Angel’s Share / Village Yokocho: Okay, this one is on the line between The EV and Greenwich Village. I place it on the NYU side of 3rd Ave though. Angel’s Share is my favorite speakeasy in the City––one of the only non-dive bars I frequented in college and still do. It’s not cheap. Not ridiculous, $15 or so for a cocktail. Since I’ve stopped drinking, I can go there and spend under thirty for a few mocktails with tip. They’re currently limited to takeout and delivery, but will be doing outdoor dining soon in collaboration with Village Yokocho, a little Japanese restaurant in which the bar is usually located. It’s hidden near the entrance (at 8 Stuyvesant St), behind a nondescript door, and there’s a second location at 14 Stuyvesant. I haven’t been since pre-pandemic, but will go as soon as they open for outdoor dine-in. As is the case with many of my favorite bars, the atmosphere is very witchy. Like a cosmopolitan witch from the 1920s. They have generous, *complex* drinks that aren’t too weird, and non-alcoholic drinks that don’t taste like they’re for kids. They usually have my favorite cheese plate ever. Currently the menu is different, with food from Village Yokocho, which is also amazing. Very authentic, and cheap. They have a huge menu. Great classics like chicken and rice for less adventurous eaters (me), in addition to stuff like cold octopus in spicy sauce. One time I ordered a dish with Bonito fish flakes on top, which apparently move when exposed to heat. I thought they were somehow alive and just silently stared at it in horror until one of my friends explained what they were. Big scare, but ultimately a wonderful meal.

Washington Mews: Just a picturesque stretch of cobblestone lined by colorful townhouses. It feels very European, and is an excellent place to take pictures. Between 8th St and Washington Square North.

Faicco’s: Actually an Italian market known for their sausages and cheese, but I love their sandwiches (meatball grinder in particular), which usually last me two meals. They’ve got a ton of housemade grocery items too—olive oil, meats, sauces, etc. Top top notch.
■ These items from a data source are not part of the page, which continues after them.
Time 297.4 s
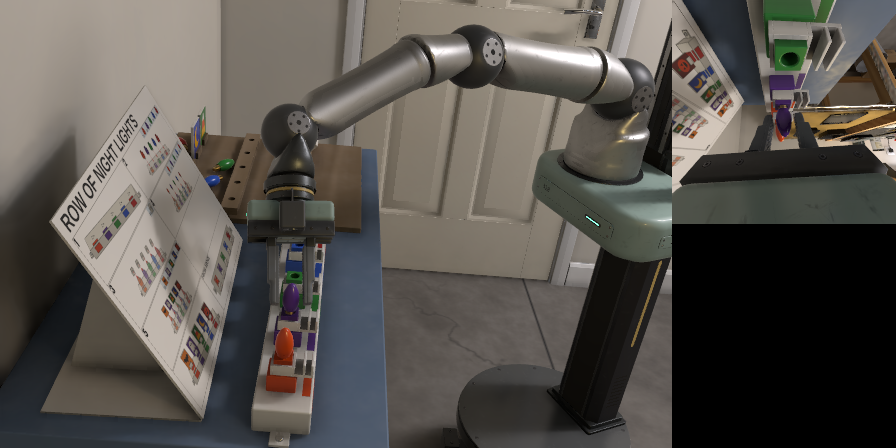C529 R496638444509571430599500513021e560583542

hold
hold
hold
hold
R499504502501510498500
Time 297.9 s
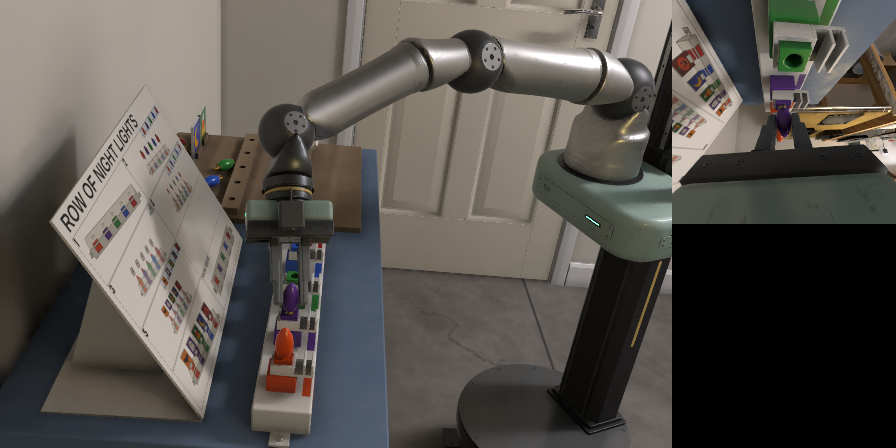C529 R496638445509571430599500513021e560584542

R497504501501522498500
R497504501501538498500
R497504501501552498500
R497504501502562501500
Strand: Best bookstore in the world. I can stay here all day. I could probably live here. Especially in the basement—Strand underground is a gigantic non-fiction section, and a maze of bookshelves with a ton of nooks and crannies to sit and read without interruption…occasional interruptions / people getting annoyed you’re in their way and staff telling you not to sit on the floor, but it’s an absolute dream. They famously have eighteen miles of books. You’re not currently allowed to stick around and read, unfortunately. They’re just open for shopping and curbside pickup for now.

Elephant and Castle: Classic Village brunch spot with beautiful, delicious everything. Both lunch and breakfast leaning menu items are equally wonderful, and the chatty, good-morning atmosphere always puts me in a better mood, except when I’m in a particularly bad mood, in which case it annoys the shit out of me.

Carbone: Stylish, retro, and reliably satisfying Italian…current outdoor dining feels like the Italian version of Little Prince. They have a small but varied menu, and prices are reasonable for New York though not particularly cheap. More of a special occasion dinner for me, but I could eat there every night if I had the money. It’s the kind of place I take out of town guests, specifically anyone willing to pay for my meal.

*Shoutout to basically every Bleecker Street Bar. Wicked Willy’s is a low point but can be fun when the band isn’t playing the Fresh Prince of Bel-Air theme song, which they sometimes do. One time they were shooting an episode of Breaking Amish while I was there. Also, Three Sheets on West 4th is sometimes cool, although they did kick me out once and in this instance I don’t think I deserved it.